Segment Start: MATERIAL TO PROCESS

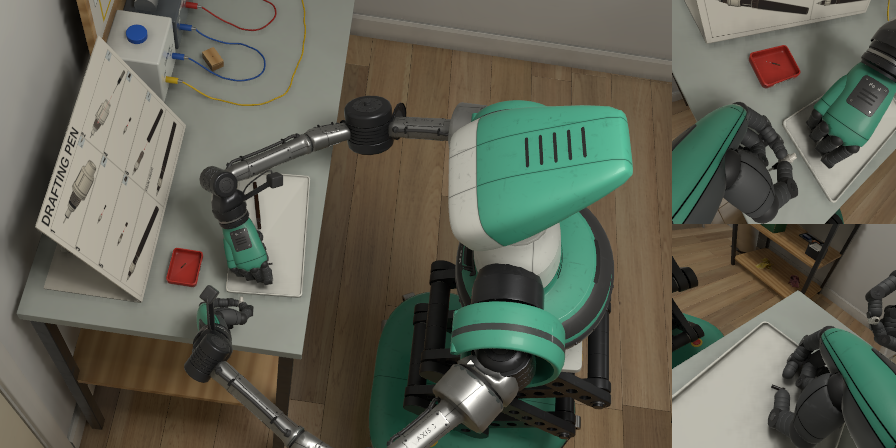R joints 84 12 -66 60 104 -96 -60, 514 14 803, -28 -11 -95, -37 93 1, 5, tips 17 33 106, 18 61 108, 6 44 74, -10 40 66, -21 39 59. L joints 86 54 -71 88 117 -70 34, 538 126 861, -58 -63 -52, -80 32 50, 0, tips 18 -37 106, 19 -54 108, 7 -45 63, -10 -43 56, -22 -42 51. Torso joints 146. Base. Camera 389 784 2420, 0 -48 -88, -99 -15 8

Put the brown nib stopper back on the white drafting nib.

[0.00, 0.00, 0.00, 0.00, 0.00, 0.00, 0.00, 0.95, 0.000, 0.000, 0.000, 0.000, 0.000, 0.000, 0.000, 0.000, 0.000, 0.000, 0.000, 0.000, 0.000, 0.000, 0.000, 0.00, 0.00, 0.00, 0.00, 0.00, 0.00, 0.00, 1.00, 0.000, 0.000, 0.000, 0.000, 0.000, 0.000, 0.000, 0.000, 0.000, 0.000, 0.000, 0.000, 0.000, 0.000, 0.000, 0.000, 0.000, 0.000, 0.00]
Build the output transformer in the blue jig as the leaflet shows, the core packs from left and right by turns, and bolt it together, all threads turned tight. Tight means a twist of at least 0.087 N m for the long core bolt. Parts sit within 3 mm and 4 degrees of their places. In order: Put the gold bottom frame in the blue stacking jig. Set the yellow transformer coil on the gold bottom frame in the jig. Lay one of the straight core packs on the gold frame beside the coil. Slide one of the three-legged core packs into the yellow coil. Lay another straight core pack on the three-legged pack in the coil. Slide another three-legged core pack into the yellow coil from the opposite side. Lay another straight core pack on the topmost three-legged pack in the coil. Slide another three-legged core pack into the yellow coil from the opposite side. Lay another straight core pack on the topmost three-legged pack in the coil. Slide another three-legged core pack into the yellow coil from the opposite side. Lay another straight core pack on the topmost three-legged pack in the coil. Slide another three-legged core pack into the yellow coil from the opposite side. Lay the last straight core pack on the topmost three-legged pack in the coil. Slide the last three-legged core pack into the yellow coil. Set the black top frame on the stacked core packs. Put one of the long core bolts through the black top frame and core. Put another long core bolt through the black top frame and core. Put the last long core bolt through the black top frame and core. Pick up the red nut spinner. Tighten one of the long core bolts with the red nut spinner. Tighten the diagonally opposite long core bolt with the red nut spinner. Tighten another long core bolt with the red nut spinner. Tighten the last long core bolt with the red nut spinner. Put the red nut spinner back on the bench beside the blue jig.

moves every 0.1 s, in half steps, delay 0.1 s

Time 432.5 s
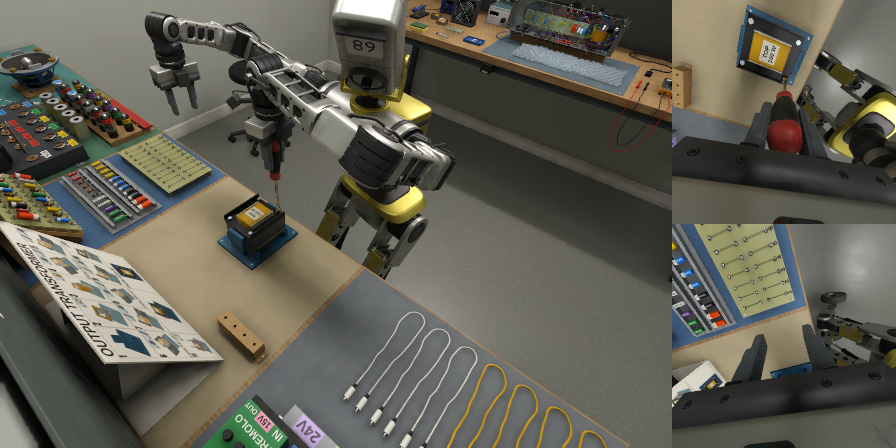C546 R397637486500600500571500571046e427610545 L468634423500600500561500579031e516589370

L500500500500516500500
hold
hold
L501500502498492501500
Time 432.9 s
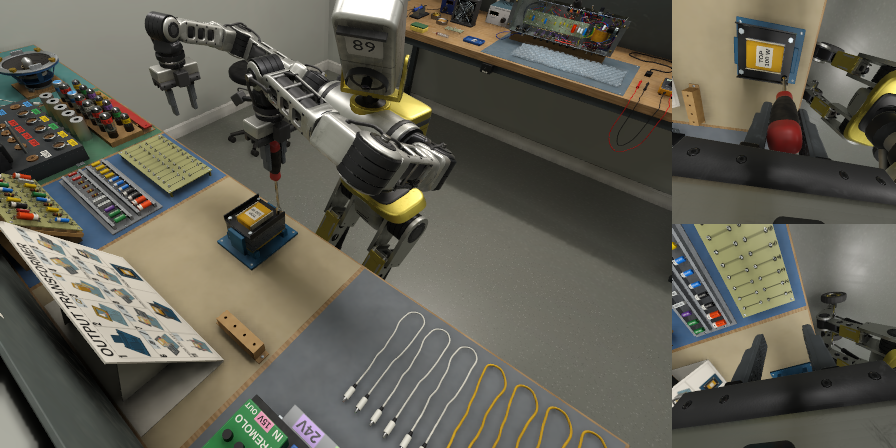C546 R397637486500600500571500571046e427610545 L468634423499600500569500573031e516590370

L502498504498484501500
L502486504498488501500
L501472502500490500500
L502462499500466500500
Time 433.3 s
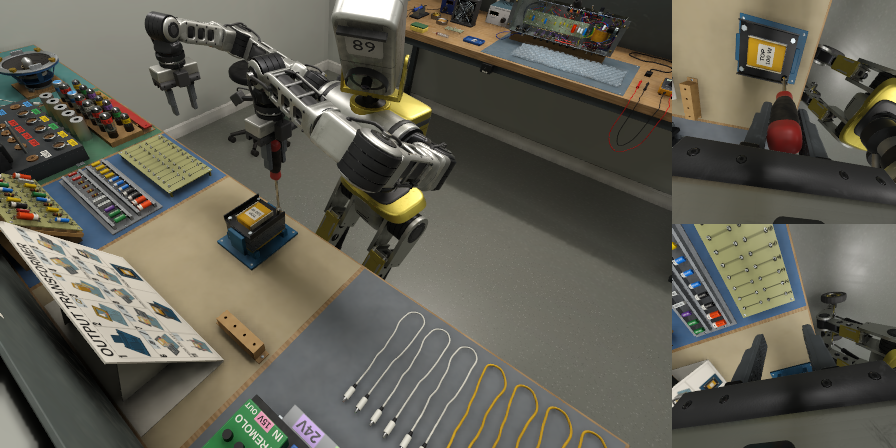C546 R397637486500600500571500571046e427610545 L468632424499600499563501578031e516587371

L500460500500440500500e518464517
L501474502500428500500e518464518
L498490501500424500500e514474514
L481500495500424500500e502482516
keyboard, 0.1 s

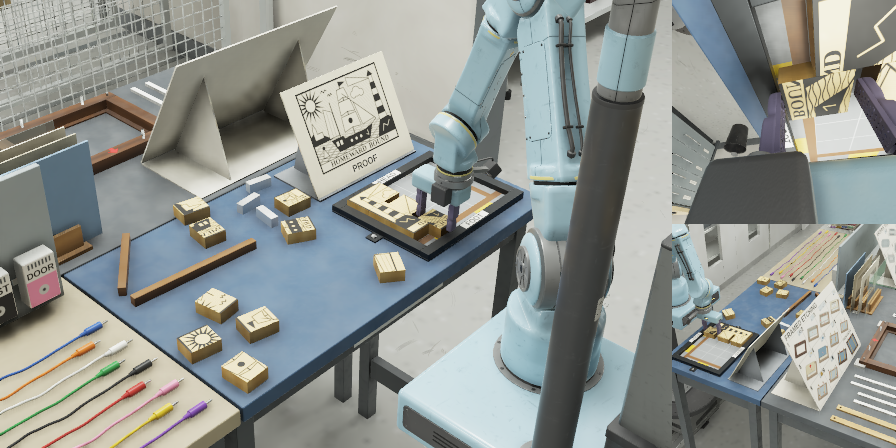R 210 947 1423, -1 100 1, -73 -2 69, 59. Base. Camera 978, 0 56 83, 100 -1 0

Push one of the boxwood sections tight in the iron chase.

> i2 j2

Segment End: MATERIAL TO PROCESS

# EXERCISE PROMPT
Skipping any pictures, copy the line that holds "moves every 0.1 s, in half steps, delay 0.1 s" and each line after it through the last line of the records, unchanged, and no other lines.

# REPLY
moves every 0.1 s, in half steps, delay 0.1 s

Time 432.5 s
C546 R397637486500600500571500571046e427610545 L468634423500600500561500579031e516589370

L500500500500516500500
hold
hold
L501500502498492501500
Time 432.9 s
C546 R397637486500600500571500571046e427610545 L468634423499600500569500573031e516590370

L502498504498484501500
L502486504498488501500
L501472502500490500500
L502462499500466500500
Time 433.3 s
C546 R397637486500600500571500571046e427610545 L468632424499600499563501578031e516587371

L500460500500440500500e518464517
L501474502500428500500e518464518
L498490501500424500500e514474514
L481500495500424500500e502482516
keyboard, 0.1 s

R 210 947 1423, -1 100 1, -73 -2 69, 59. Base. Camera 978, 0 56 83, 100 -1 0

Push one of the boxwood sections tight in the iron chase.

> i2 j2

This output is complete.